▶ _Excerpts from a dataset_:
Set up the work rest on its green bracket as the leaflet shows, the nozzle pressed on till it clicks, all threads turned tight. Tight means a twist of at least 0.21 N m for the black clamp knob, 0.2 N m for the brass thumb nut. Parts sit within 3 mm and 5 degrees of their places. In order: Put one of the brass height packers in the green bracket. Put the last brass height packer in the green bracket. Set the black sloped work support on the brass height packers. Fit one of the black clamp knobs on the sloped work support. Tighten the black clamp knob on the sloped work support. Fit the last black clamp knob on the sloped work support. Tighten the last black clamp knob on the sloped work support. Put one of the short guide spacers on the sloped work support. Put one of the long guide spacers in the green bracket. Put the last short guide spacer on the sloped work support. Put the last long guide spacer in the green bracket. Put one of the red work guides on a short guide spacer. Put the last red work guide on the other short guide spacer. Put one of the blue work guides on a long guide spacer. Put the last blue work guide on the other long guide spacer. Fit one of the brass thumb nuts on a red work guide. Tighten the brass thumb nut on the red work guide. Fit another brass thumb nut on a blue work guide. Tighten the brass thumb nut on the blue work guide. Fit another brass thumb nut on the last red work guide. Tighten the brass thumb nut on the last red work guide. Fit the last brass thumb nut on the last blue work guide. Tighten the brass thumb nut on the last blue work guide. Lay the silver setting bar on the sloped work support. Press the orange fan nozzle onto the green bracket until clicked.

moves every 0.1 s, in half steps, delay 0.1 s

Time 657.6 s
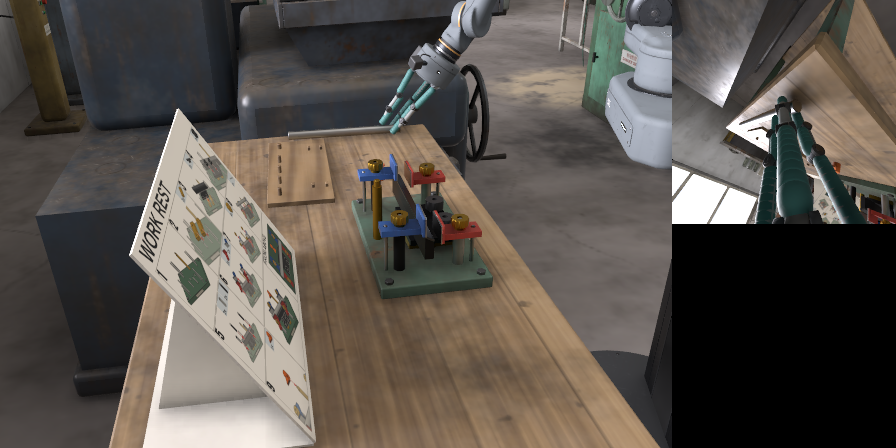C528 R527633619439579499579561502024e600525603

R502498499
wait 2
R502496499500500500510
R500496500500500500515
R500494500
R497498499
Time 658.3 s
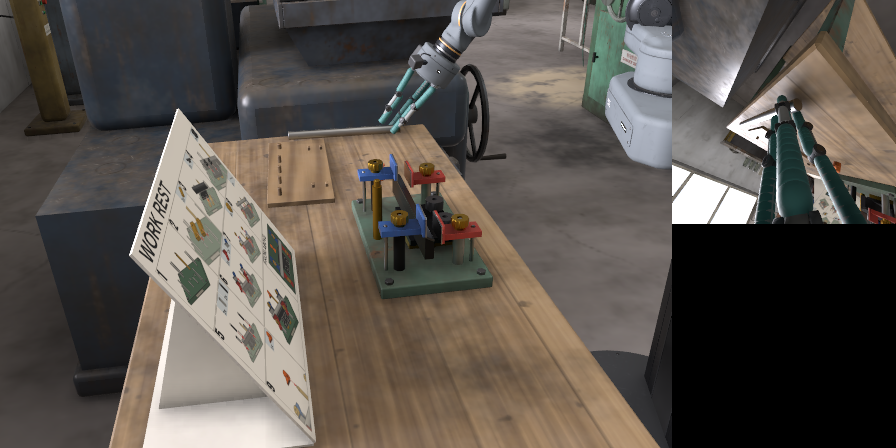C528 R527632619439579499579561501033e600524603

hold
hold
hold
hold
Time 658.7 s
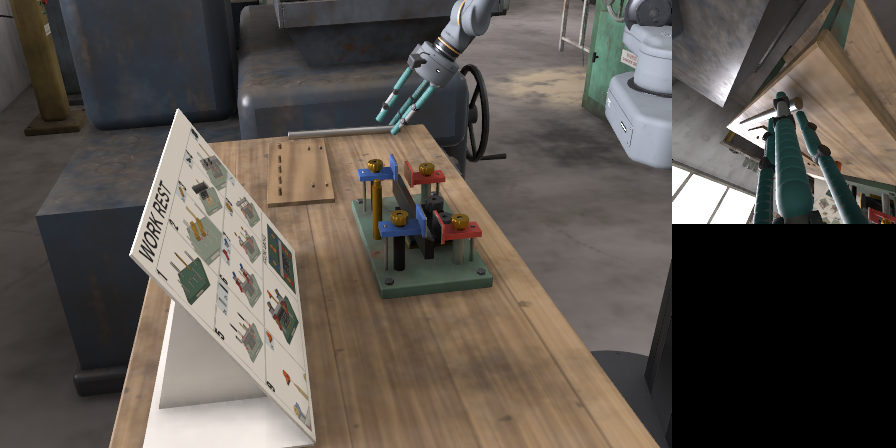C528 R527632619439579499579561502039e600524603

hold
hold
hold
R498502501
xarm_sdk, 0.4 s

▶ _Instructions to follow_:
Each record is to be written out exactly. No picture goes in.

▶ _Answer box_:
Set up the work rest on its green bracket as the leaflet shows, the nozzle pressed on till it clicks, all threads turned tight. Tight means a twist of at least 0.21 N m for the black clamp knob, 0.2 N m for the brass thumb nut. Parts sit within 3 mm and 5 degrees of their places. In order: Put one of the brass height packers in the green bracket. Put the last brass height packer in the green bracket. Set the black sloped work support on the brass height packers. Fit one of the black clamp knobs on the sloped work support. Tighten the black clamp knob on the sloped work support. Fit the last black clamp knob on the sloped work support. Tighten the last black clamp knob on the sloped work support. Put one of the short guide spacers on the sloped work support. Put one of the long guide spacers in the green bracket. Put the last short guide spacer on the sloped work support. Put the last long guide spacer in the green bracket. Put one of the red work guides on a short guide spacer. Put the last red work guide on the other short guide spacer. Put one of the blue work guides on a long guide spacer. Put the last blue work guide on the other long guide spacer. Fit one of the brass thumb nuts on a red work guide. Tighten the brass thumb nut on the red work guide. Fit another brass thumb nut on a blue work guide. Tighten the brass thumb nut on the blue work guide. Fit another brass thumb nut on the last red work guide. Tighten the brass thumb nut on the last red work guide. Fit the last brass thumb nut on the last blue work guide. Tighten the brass thumb nut on the last blue work guide. Lay the silver setting bar on the sloped work support. Press the orange fan nozzle onto the green bracket until clicked.

moves every 0.1 s, in half steps, delay 0.1 s

Time 657.6 s
C528 R527633619439579499579561502024e600525603

R502498499
wait 2
R502496499500500500510
R500496500500500500515
R500494500
R497498499
Time 658.3 s
C528 R527632619439579499579561501033e600524603

hold
hold
hold
hold
Time 658.7 s
C528 R527632619439579499579561502039e600524603

hold
hold
hold
R498502501
xarm_sdk, 0.4 s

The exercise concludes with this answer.